Learning to love being alone isn’t something you jump into headfirst. You have to take baby steps. Otherwise, you might end up isolating yourself instead of enjoying some much-needed solitude. Some small ways that I started was simply just going on a walk by myself. I would walk around campus and listen to a podcast or some music, or I would just be there with my thoughts. This really helped me get away for a short amount of time just to be with myself and kind of unpack how I was feeling that day, all while getting some exercise — and those much-needed endorphins. 

Another practice that I relied on heavily was simply just not going on social media for the first 30 to 45 minutes after I woke up. This really helped me focus on myself in the mornings. I wasn't bombarded by images of girls living lives I will never live and looking how I will never look. It was nice to not hold myself up to the impossible standards I have in my head for a little while.

As I come to a close, I realize that there is no reason for you to follow my advice.

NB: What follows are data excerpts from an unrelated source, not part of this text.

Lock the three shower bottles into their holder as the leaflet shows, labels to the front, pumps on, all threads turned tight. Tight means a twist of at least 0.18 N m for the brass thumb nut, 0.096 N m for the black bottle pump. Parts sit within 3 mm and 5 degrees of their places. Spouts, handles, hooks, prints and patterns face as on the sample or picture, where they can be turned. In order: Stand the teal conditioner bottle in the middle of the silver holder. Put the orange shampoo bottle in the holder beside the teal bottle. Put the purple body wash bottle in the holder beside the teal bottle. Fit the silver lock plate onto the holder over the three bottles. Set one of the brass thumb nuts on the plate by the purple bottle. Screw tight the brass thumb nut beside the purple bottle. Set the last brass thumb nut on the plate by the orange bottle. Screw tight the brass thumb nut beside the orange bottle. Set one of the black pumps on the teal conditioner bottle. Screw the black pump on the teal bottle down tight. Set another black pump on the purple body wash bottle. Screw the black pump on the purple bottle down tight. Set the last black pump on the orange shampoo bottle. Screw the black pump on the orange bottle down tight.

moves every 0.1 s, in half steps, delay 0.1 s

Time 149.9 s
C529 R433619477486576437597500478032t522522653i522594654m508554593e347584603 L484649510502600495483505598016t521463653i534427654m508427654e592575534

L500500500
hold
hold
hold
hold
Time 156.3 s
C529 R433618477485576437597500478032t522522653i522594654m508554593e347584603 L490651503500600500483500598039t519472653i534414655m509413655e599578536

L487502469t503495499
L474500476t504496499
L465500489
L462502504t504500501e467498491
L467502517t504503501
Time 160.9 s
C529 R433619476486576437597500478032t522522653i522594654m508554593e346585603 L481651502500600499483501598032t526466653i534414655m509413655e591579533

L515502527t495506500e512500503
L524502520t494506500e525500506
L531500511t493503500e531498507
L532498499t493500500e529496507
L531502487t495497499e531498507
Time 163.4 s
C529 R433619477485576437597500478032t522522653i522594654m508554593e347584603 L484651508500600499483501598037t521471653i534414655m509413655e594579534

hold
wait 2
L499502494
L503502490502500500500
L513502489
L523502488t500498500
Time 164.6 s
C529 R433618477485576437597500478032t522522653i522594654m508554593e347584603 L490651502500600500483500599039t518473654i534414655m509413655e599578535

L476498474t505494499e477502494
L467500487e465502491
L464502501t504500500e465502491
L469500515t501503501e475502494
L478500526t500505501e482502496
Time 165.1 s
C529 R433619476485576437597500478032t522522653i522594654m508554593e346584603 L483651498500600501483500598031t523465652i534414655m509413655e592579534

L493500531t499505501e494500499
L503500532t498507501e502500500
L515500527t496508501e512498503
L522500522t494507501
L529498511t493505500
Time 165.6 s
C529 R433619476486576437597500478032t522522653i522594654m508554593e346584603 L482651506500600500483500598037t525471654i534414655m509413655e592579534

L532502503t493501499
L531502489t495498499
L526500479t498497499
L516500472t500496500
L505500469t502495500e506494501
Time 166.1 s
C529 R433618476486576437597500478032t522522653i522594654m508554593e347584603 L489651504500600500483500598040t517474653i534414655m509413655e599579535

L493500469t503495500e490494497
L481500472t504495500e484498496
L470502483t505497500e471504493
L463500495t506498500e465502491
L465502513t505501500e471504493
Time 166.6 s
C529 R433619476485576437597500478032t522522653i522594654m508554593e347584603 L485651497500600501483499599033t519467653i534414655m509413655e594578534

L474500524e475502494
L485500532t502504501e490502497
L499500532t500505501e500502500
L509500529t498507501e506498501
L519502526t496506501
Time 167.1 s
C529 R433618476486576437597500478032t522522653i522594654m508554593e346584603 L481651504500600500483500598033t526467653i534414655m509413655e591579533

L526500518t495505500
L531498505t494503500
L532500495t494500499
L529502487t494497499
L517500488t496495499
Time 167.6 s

I am not a professional; I’m simply a college freshman. However, I can use my own experiences as a student and a person to help others. If you follow this advice and it helps you as much as it has helped me, that is fantastic — that is the goal. But even if you just read this and realize that you are not alone in what you are feeling, that still is a win for me. 

It may seem embarrassing or selfish to focus on yourself so much, as it is not what society teaches us to do. But, if practiced effectively, self-reflection and being alone can result in a happier, more efficient YOU.